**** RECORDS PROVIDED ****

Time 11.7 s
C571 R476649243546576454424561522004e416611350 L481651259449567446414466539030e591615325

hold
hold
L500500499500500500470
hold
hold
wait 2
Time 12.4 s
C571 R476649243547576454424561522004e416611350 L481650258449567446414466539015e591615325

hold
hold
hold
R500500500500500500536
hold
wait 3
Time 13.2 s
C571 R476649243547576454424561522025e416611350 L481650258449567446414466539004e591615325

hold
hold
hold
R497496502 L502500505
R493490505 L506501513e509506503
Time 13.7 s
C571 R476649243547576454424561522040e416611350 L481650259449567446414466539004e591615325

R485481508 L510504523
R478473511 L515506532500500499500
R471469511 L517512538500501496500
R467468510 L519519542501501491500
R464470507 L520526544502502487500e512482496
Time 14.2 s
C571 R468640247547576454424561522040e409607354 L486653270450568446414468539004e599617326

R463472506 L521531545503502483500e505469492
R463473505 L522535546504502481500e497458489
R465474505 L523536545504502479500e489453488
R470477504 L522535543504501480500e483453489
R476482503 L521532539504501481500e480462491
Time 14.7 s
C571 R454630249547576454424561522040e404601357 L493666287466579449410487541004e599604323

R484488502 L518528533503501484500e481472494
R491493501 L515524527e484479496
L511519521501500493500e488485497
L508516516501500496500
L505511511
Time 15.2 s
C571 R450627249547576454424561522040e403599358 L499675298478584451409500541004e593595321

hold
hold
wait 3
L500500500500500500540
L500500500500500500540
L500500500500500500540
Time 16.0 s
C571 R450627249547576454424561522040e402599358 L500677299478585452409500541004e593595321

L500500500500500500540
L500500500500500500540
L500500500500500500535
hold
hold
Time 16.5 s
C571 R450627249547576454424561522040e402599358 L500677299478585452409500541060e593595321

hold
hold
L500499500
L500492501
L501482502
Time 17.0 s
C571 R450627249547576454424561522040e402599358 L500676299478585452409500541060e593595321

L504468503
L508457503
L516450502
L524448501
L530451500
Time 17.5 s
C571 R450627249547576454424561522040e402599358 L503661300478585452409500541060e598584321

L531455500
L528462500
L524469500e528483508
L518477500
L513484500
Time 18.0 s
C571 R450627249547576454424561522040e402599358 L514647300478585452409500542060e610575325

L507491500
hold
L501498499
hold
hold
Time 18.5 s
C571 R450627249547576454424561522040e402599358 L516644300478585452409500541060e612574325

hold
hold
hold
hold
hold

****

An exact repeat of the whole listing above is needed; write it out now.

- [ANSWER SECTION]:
Time 11.7 s
C571 R476649243546576454424561522004e416611350 L481651259449567446414466539030e591615325

hold
hold
L500500499500500500470
hold
hold
wait 2
Time 12.4 s
C571 R476649243547576454424561522004e416611350 L481650258449567446414466539015e591615325

hold
hold
hold
R500500500500500500536
hold
wait 3
Time 13.2 s
C571 R476649243547576454424561522025e416611350 L481650258449567446414466539004e591615325

hold
hold
hold
R497496502 L502500505
R493490505 L506501513e509506503
Time 13.7 s
C571 R476649243547576454424561522040e416611350 L481650259449567446414466539004e591615325

R485481508 L510504523
R478473511 L515506532500500499500
R471469511 L517512538500501496500
R467468510 L519519542501501491500
R464470507 L520526544502502487500e512482496
Time 14.2 s
C571 R468640247547576454424561522040e409607354 L486653270450568446414468539004e599617326

R463472506 L521531545503502483500e505469492
R463473505 L522535546504502481500e497458489
R465474505 L523536545504502479500e489453488
R470477504 L522535543504501480500e483453489
R476482503 L521532539504501481500e480462491
Time 14.7 s
C571 R454630249547576454424561522040e404601357 L493666287466579449410487541004e599604323

R484488502 L518528533503501484500e481472494
R491493501 L515524527e484479496
L511519521501500493500e488485497
L508516516501500496500
L505511511
Time 15.2 s
C571 R450627249547576454424561522040e403599358 L499675298478584451409500541004e593595321

hold
hold
wait 3
L500500500500500500540
L500500500500500500540
L500500500500500500540
Time 16.0 s
C571 R450627249547576454424561522040e402599358 L500677299478585452409500541004e593595321

L500500500500500500540
L500500500500500500540
L500500500500500500535
hold
hold
Time 16.5 s
C571 R450627249547576454424561522040e402599358 L500677299478585452409500541060e593595321

hold
hold
L500499500
L500492501
L501482502
Time 17.0 s
C571 R450627249547576454424561522040e402599358 L500676299478585452409500541060e593595321

L504468503
L508457503
L516450502
L524448501
L530451500
Time 17.5 s
C571 R450627249547576454424561522040e402599358 L503661300478585452409500541060e598584321

L531455500
L528462500
L524469500e528483508
L518477500
L513484500
Time 18.0 s
C571 R450627249547576454424561522040e402599358 L514647300478585452409500542060e610575325

L507491500
hold
L501498499
hold
hold
Time 18.5 s
C571 R450627249547576454424561522040e402599358 L516644300478585452409500541060e612574325

hold
hold
hold
hold
hold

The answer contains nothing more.